Alice. Sono emozionato. Sono preoccupato. Penso a loro e penso a me. Francesca è la donna che amo. È un arcipelago. Un insieme di meravigliose isole che io, navigando nelle loro acque, visito in tutte le loro delicate forme. Di lei conosco ogni piccola sfumatura, ogni minuscolo dettaglio. Conosco i suoi silenzi, la sua gioia. I suoi mille profumi, l’ombra dei suoi baci, la carezza del suo sguardo. Amo la rotondità della sua calligrafia. La luminosità delle sue spalle nude e il suo collo a cui ho sussurrato i miei più intimi segreti. Sono incantato dalla capacità che hanno le sue mani di creare attimi di eternità dentro di me. Adoro i territori dove mi conduce quando mi abbraccia. Territori che conosco pur non essendoci mai stato. E nonostante tutta questa conoscenza riesco ancora a emozionarmi e a regalarmi istanti di stupore. Lo so: sono sdolcinato, stucchevole e patetico, ma non posso farci niente. Credo sia la conseguenza naturale di quando si incontra finalmente il piede che calza alla perfezione la scarpetta che tengo in mano da anni.
Francesca ha detto di amarmi e io le credo.
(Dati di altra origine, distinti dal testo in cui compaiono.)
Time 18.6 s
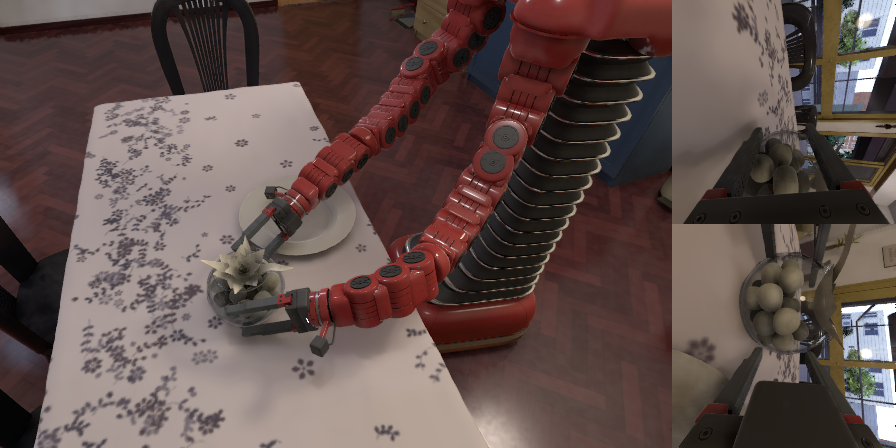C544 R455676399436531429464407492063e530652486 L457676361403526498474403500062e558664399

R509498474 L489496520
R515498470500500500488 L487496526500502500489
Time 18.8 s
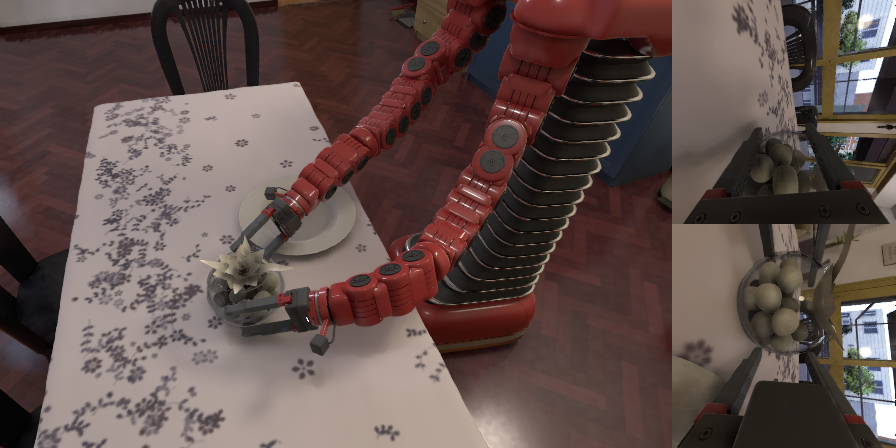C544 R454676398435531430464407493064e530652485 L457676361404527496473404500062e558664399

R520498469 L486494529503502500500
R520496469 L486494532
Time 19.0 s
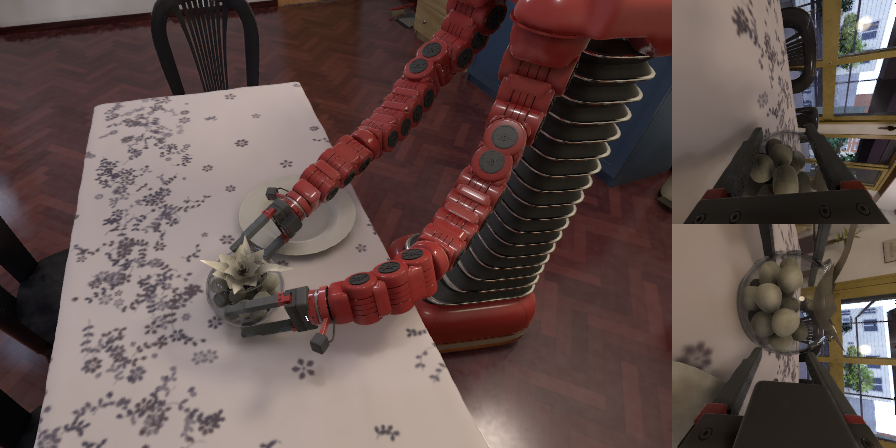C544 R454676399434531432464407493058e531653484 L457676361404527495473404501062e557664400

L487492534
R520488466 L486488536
Non solo perché lo dice, ma anche perché lo avverto in tante cose, nei piccoli gesti, nelle attenzioni che lei non sa nemmeno di fare. Di questo è totalmente inconsapevole, così come il mare non sa di chiamarsi mare. Mi accorgo che mi ama anche dal fatto che quando sto con lei ho spesso voglia di fischiare e canticchiare. Qualche ora fa stavamo passeggiando per strada vicino a casa. Ci regaliamo spesso questi momenti. Passeggiare insieme la notte ci fa bene. Parliamo di noi, e di come viviamo questo appuntamento importante della vita. Condividiamo il nostro sentire. Quando viviamo un momento che ci emoziona, ci chiediamo a vicenda di farci una domanda su quell’istante per aiutarci così a preservarlo meglio nella memoria. A volte invece passeggiamo senza parlare.
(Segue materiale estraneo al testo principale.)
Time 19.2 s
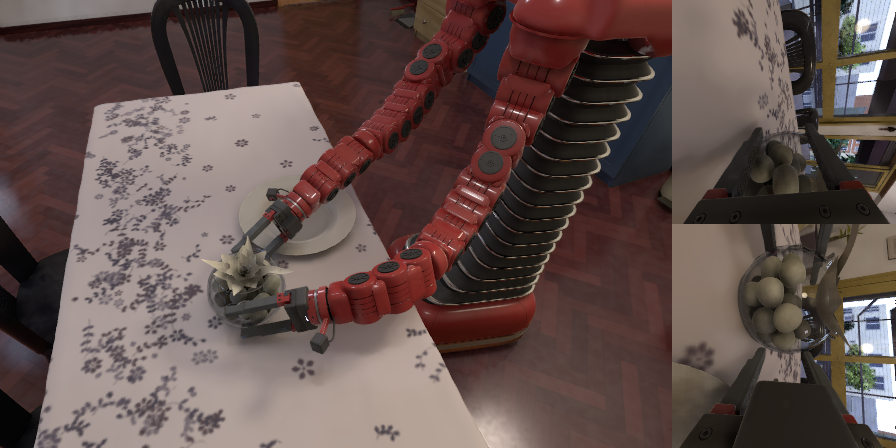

Amandoci abbiamo spesso buoni motivi per stare in silenzio. Non passeggiamo solo ora che Francesca è incinta, lo facciamo da sempre. Soprattutto d’estate perché ci piace sentire il suono delle TV uscire dalle finestre. A volte rimaniamo un po’ ad ascoltare i programmi e a vedere le ombre e la luce che i televisori proiettano sui muri. Questa sera ci siamo fermati di fronte alla panetteria vicino a casa. È una notte di maggio e le TV ancora non si sentono. Di fianco alla panetteria c’è il forno.
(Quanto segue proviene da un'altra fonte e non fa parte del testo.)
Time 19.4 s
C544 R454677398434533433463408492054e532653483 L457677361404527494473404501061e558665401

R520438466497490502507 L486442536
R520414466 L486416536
Sull’altro lato della strada c’è sempre una sedia. Serve a tenere occupato il parcheggio per quando devono caricare il pane. Mi sono seduto con Francesca in braccio. Tutto ci accarezzava: la luce del mattino che stava arrivando, il vento, il profumo di pane, i rumori di chi lavorava. L’ho guardata negli occhi, quegli occhi con cui da tempo anch’io vedo il mondo. L’ho annusata sul collo come un marinaio annusa il profumo del mare al mattino. La sua pancia ha iniziato a muoversi.